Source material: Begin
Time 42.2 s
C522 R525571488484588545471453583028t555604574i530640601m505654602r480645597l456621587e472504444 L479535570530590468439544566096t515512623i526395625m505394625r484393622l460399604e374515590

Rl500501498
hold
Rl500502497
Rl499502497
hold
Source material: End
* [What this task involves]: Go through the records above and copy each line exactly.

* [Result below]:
Time 42.2 s
C522 R525571488484588545471453583028t555604574i530640601m505654602r480645597l456621587e472504444 L479535570530590468439544566096t515512623i526395625m505394625r484393622l460399604e374515590

Rl500501498
hold
Rl500502497
Rl499502497
hold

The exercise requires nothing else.